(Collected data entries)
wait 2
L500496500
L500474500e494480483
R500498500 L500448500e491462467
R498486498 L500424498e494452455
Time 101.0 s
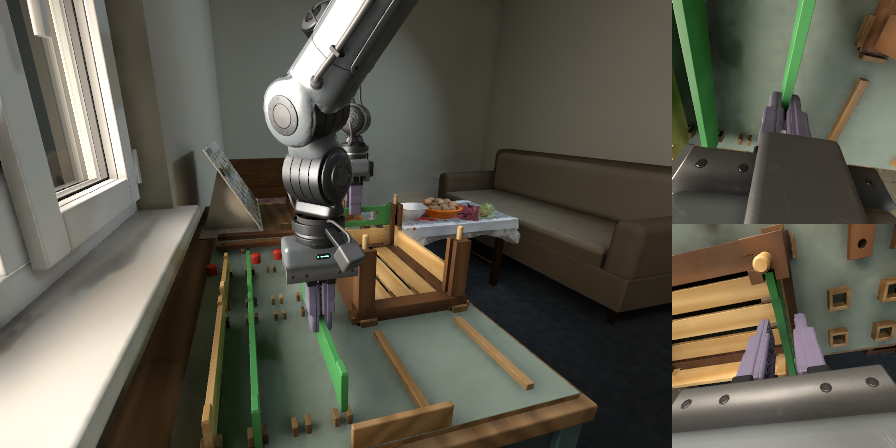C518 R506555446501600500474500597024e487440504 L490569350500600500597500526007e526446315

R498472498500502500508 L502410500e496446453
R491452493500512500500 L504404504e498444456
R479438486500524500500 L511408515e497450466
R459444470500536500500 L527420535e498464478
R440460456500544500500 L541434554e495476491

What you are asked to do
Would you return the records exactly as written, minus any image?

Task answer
wait 2
L500496500
L500474500e494480483
R500498500 L500448500e491462467
R498486498 L500424498e494452455
Time 101.0 s
C518 R506555446501600500474500597024e487440504 L490569350500600500597500526007e526446315

R498472498500502500508 L502410500e496446453
R491452493500512500500 L504404504e498444456
R479438486500524500500 L511408515e497450466
R459444470500536500500 L527420535e498464478
R440460456500544500500 L541434554e495476491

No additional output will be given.